Okay, okay. I'm giving in to my throngs of admirers who are constantly asking for my personal thoughts on all things political, economic, or financial. All zero of you. I've decided to start a feature on our blog called
The Ramble that will pop up whenever I decide I've got something to say. I tried to let this blog be a safe place where you could just hear about our family, but I just can't help myself. So, now you've all been given fair warning, and you're free to avoid
The Ramble guilt-free. I promise it won't hurt my feelings. If you do read, though, I always love to hear comments! Alright, let's get on with it; here's the first edition of
The Ramble:
Today, I just wanted to throw out a scatter-shot of thoughts revolving around the current state of the world. As everyone knows, the U.S. economy is pretty much a mess right now. There are a lot of scary stats out there that demonstrate just how bad things are (e.g. take a look at stocks from this past week), but for me I tend to focus on employment because jobs are at the core of every economy.
Here's one that I saw the other day that shows that the length of unemployment for the average unemployed worker is currently double the next highest peak ON RECORD. Here's another one (
source) that shows that employment is going to take a long, long time to recover, as compared to past recessions:
When I see charts like these, I have to think that this is not a normal recession. "Well, duh," you're thinking, "I don't need a Ph.D. to know that." Okay, so this obviously isn't normal. But a key point is that this isn't just a recession on steroids, either. I tend to agree with
Ken Rogoff (a really smart macroeconomist) who is arguing that we should be calling this the "Great Contraction," not the "Great Recession." You really should read his article that I've linked to, but if you're not going to, the gist is that a recession is just a temporary slow-down in employment and production but a contraction happens when whole countries get over-indebted. When I say "whole countries," I mean just that: the people, the businesses, and the government itself. Unraveling all of that debt is a slow process, so it takes much longer for the economy to bounce back than in a typical recession. The last Great Contraction was--you guessed it--the Great Depression. And while we're far from Great-Depression bad, things aren't looking too good either.

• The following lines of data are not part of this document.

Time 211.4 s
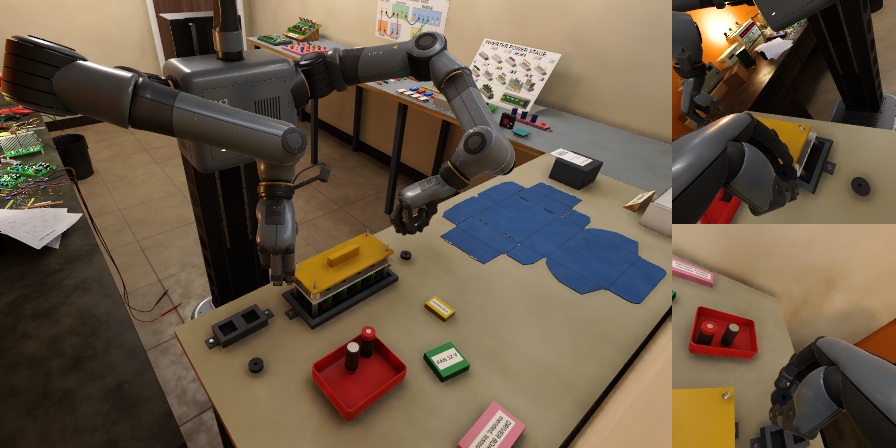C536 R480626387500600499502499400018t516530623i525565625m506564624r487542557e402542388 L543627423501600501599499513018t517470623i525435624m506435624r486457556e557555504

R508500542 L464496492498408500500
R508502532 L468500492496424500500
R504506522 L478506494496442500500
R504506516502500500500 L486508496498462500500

Why does this distinction matter? Because understanding what the problem is can lead to much better solutions. You might think you have really bad heartburn, but if you really have gallstones, all of those antacids aren't going to help much. Similarly, if you treat a contraction with recession medicine, you're not going to get the expected results. For this reason, the Fed and the Government have been consistently surprised at how slowly the recovery is developing. They have been expecting their medicine to take instant effect, when in reality they're not treating the right problem. We need to do something to reduce the total amount of debt in the economy much more than we need stimulus or quantitative easing.
Anyway, my real point in all of this is that we should all expect the economy to recover very slowly. There's no way around it, really. Paying back the huge amount of debt that we accumulated over the past 10 years is going to take a while, and until we're out from underneath that overhang we're not going to see strong growth in the economy. And remember, when I say we, I really do mean all of us. Regular consumers have way too much debt, along with many business and the government. The good news is that both businesses and consumers are taking steps in the right direction: saving is way up, and debt is way down since 2007.

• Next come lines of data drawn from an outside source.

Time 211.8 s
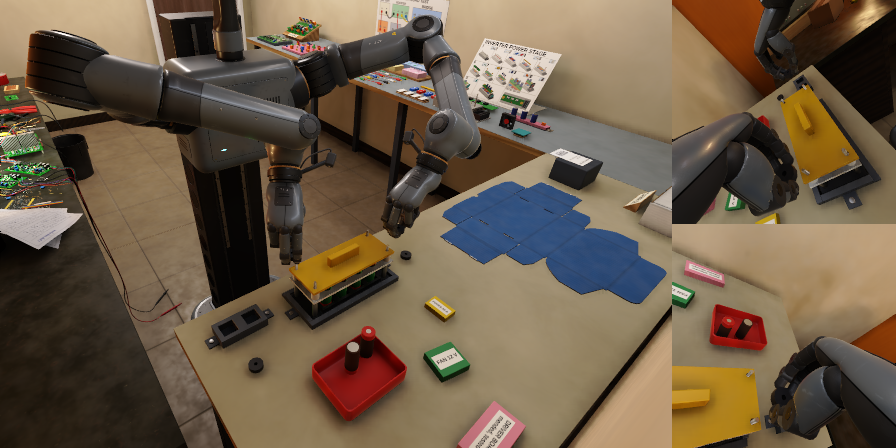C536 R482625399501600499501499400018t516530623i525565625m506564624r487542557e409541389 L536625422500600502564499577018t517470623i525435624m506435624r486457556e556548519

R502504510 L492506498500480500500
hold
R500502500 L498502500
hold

The bad news, of course, is that the government appears set on incurring more debt. Now, before I berate Congress and Obama, let me say this very clearly: we all love sticking the blame on the government, and we usually go too far. To be honest, the government (especially the President) doesn't have as much influence over the economy as most people think. In addition, remember that we are the ones that voted them in!
That being said, I'd really like to strangle most of the members of Congress for screwing up the debt ceiling deal so badly. Not raising the debt ceiling would have been both idiotic and catastrophic, making it a "must-pass" bill. Since it was apparent that the bill had to pass, I think that most of the world thought that Congress would be able to use this opportunity to really set a long-term plan that would reduce the deficit in conjunction with raising the debt limit. Instead, what do they do? Wait until the very last minute, and then pass a bill that is so vague and limited that it's unclear whether it will actually have any effect all on the deficit. And over the past couple of weeks we've seen the results: the first downgrade of US debt ever, and stock markets are down nearly 12%. Okay, so some of the market crash is a result of the disaster called Europe as well. But still, it's frustrating that they wasted such a great opportunity, and cost us billions of dollars in the process.
Okay, so here are the takeaways from today's Ramble:
- It's going to take us a while longer yet to really start to recovery economically, so plan accordingly.
- Reducing the deficit needs to happen, and we need a credible plan soon. We have three options: (1) Raise taxes, (2) Cut spending, (3) Have high inflation. I would prefer a mix of all three in moderate amounts, in all honesty. But what matters the most is that it happens, not how it happens.
- We need to vote out the ideologues in Congress who were unwilling to compromise to get a better deal done. By refusing to compromise they may have gained a bit of political ground, but they hurt the entire country in the process. I'm looking at you, Tea Party. Please leave.
What do you think? Are we in for a double-dip recession? Is the U.S. deficit a problem? Is the Tea Party really to blame? Let me know in the comments.